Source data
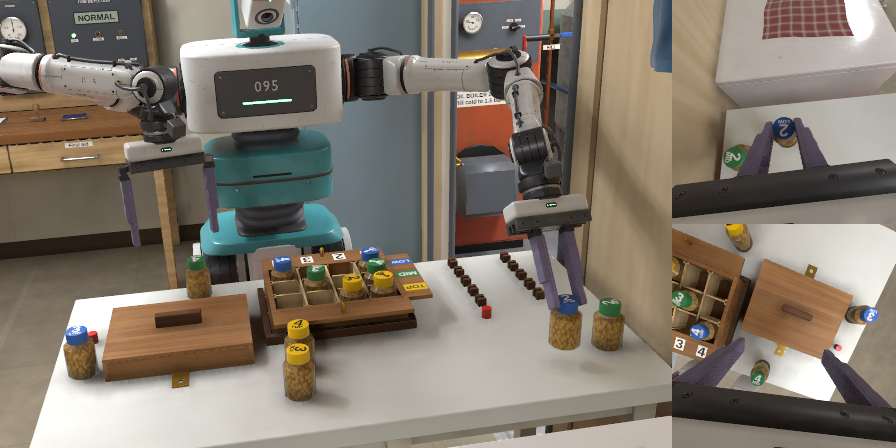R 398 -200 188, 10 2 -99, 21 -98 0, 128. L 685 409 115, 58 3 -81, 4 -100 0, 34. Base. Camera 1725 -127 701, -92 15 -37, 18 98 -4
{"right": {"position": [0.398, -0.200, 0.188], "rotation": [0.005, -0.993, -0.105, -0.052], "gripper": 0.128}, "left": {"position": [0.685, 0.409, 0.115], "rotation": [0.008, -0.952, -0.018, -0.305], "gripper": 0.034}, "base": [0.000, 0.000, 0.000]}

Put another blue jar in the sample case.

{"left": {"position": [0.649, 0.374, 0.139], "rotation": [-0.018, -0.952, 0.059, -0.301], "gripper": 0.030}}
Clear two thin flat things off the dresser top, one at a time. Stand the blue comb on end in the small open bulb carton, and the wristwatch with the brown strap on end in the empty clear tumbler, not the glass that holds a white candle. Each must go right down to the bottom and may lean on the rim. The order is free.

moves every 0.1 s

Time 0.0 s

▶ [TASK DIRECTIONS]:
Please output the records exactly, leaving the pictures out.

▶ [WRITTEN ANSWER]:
R 398 -200 188, 10 2 -99, 21 -98 0, 128. L 685 409 115, 58 3 -81, 4 -100 0, 34. Base. Camera 1725 -127 701, -92 15 -37, 18 98 -4
{"right": {"position": [0.398, -0.200, 0.188], "rotation": [0.005, -0.993, -0.105, -0.052], "gripper": 0.128}, "left": {"position": [0.685, 0.409, 0.115], "rotation": [0.008, -0.952, -0.018, -0.305], "gripper": 0.034}, "base": [0.000, 0.000, 0.000]}

Put another blue jar in the sample case.

{"left": {"position": [0.649, 0.374, 0.139], "rotation": [-0.018, -0.952, 0.059, -0.301], "gripper": 0.030}}
Clear two thin flat things off the dresser top, one at a time. Stand the blue comb on end in the small open bulb carton, and the wristwatch with the brown strap on end in the empty clear tumbler, not the glass that holds a white candle. Each must go right down to the bottom and may lean on the rim. The order is free.

moves every 0.1 s

Time 0.0 s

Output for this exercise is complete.